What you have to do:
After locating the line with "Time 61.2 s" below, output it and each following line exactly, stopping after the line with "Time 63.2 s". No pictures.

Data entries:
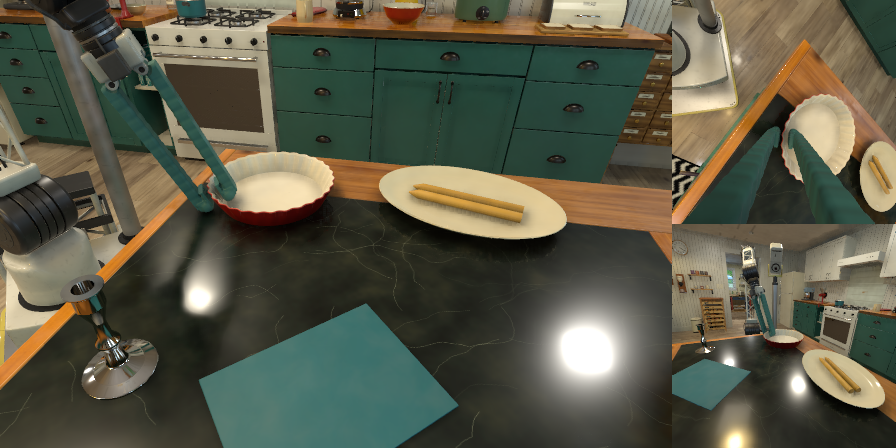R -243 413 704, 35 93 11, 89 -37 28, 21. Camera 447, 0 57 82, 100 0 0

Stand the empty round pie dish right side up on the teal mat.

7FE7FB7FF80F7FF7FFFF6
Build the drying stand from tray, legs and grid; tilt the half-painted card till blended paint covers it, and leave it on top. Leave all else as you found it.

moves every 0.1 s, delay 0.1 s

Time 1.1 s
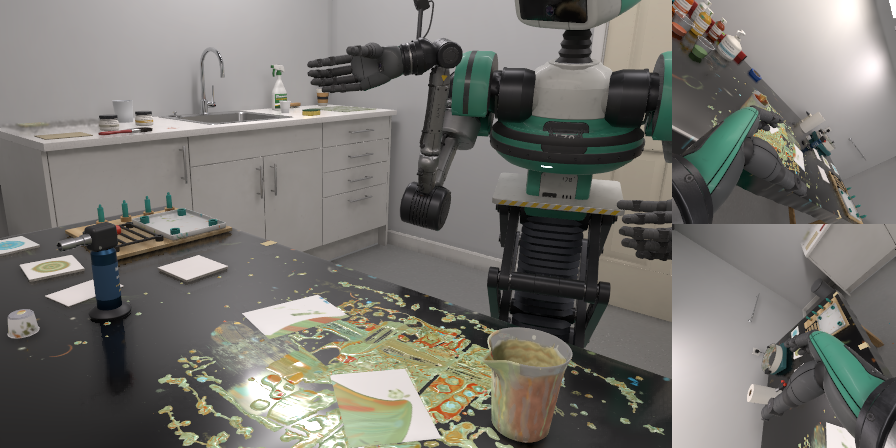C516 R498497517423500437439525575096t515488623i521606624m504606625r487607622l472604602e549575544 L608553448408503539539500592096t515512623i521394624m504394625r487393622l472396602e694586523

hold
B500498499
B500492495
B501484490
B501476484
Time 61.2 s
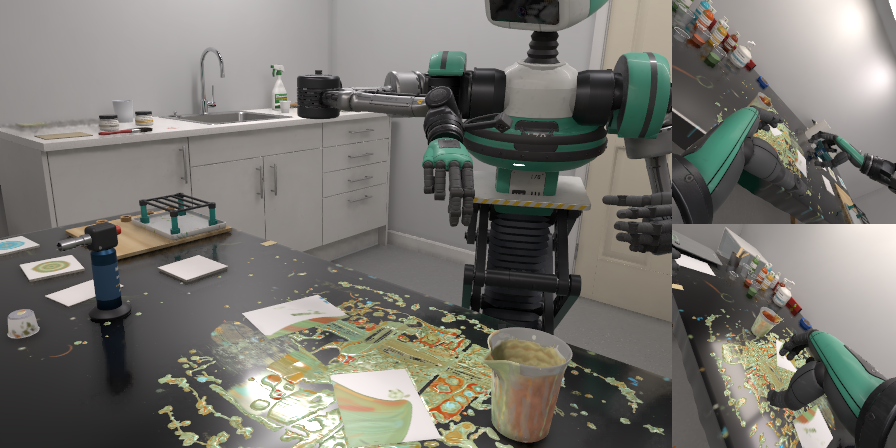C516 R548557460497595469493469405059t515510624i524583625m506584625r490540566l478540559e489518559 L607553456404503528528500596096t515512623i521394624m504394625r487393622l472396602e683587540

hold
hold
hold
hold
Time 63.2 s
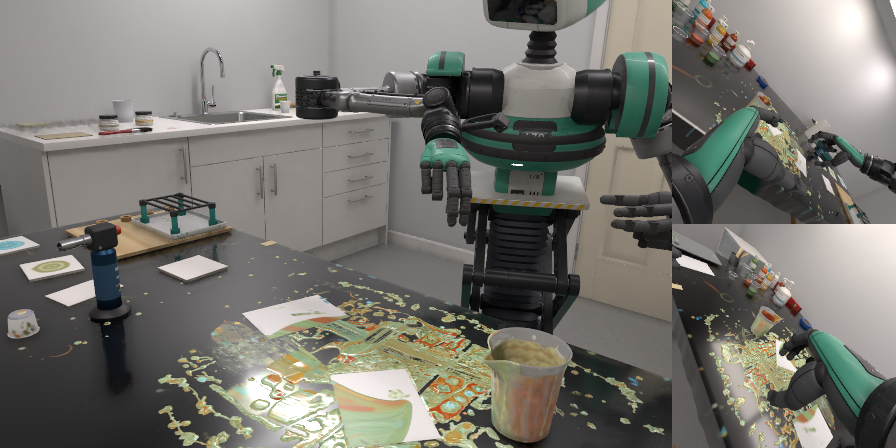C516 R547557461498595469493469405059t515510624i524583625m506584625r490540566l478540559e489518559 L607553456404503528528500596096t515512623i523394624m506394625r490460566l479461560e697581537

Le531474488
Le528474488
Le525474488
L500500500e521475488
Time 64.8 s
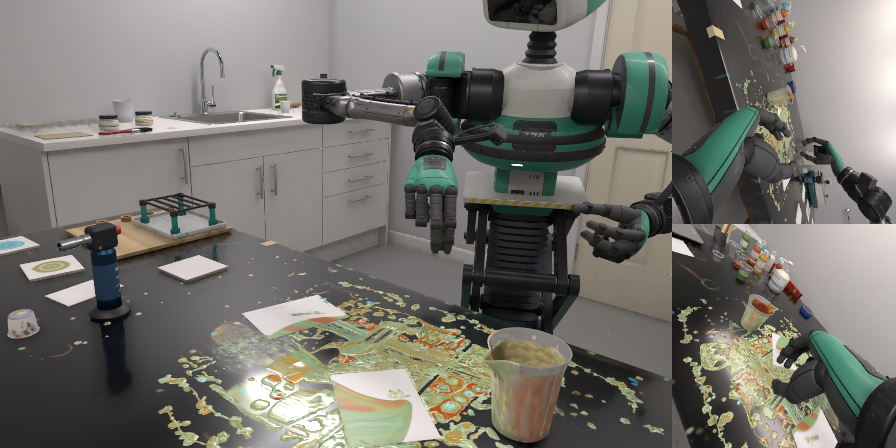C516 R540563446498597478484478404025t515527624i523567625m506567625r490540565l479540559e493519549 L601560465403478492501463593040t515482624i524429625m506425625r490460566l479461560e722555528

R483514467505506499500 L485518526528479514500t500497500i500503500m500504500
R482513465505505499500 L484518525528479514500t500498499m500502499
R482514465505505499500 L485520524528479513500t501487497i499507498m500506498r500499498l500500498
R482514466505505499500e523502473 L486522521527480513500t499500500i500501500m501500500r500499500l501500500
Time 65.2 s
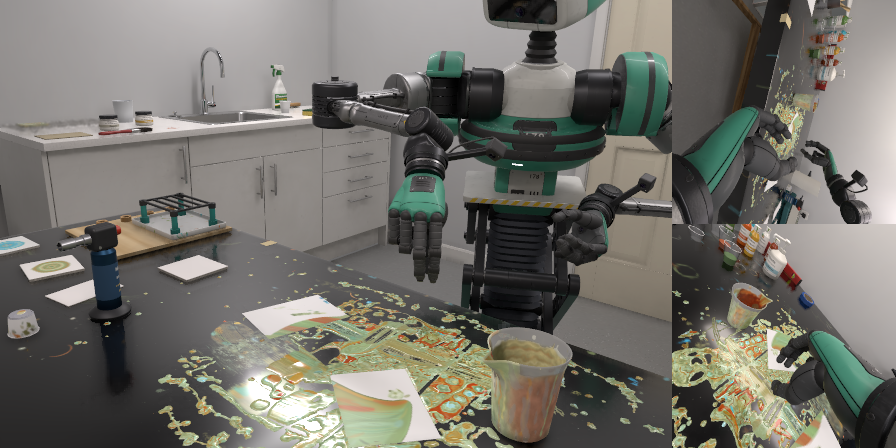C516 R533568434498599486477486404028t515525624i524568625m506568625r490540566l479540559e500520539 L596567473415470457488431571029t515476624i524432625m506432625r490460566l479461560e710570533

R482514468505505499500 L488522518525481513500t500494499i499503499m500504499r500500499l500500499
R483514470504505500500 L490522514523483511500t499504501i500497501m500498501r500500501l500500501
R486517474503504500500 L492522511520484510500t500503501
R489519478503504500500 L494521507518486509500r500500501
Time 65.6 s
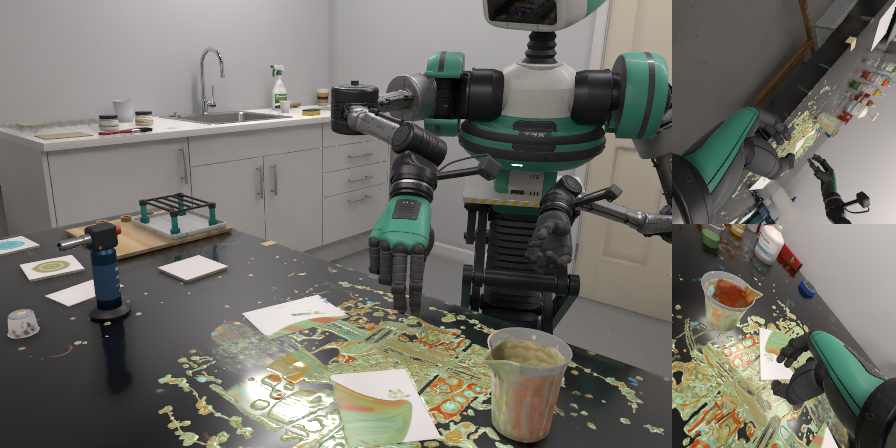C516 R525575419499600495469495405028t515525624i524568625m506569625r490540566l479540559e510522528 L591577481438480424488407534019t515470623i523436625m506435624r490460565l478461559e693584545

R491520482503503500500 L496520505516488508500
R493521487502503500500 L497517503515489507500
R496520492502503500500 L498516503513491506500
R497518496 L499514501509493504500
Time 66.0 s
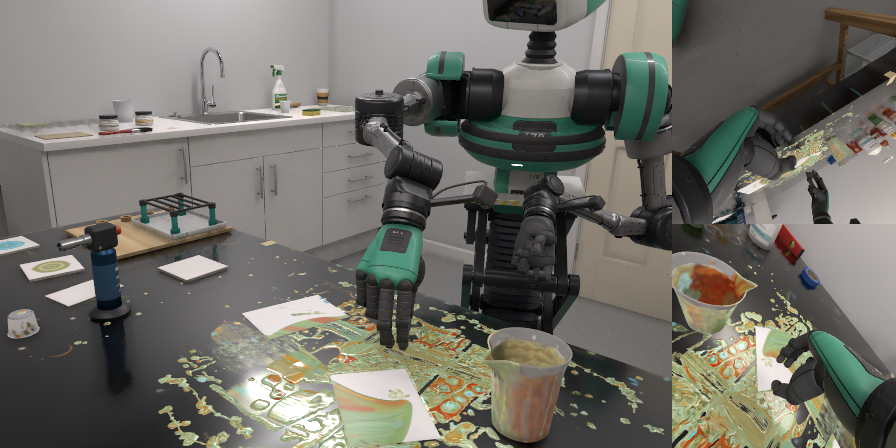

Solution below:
Time 61.2 s
C516 R548557460497595469493469405059t515510624i524583625m506584625r490540566l478540559e489518559 L607553456404503528528500596096t515512623i521394624m504394625r487393622l472396602e683587540

hold
hold
hold
hold
Time 63.2 s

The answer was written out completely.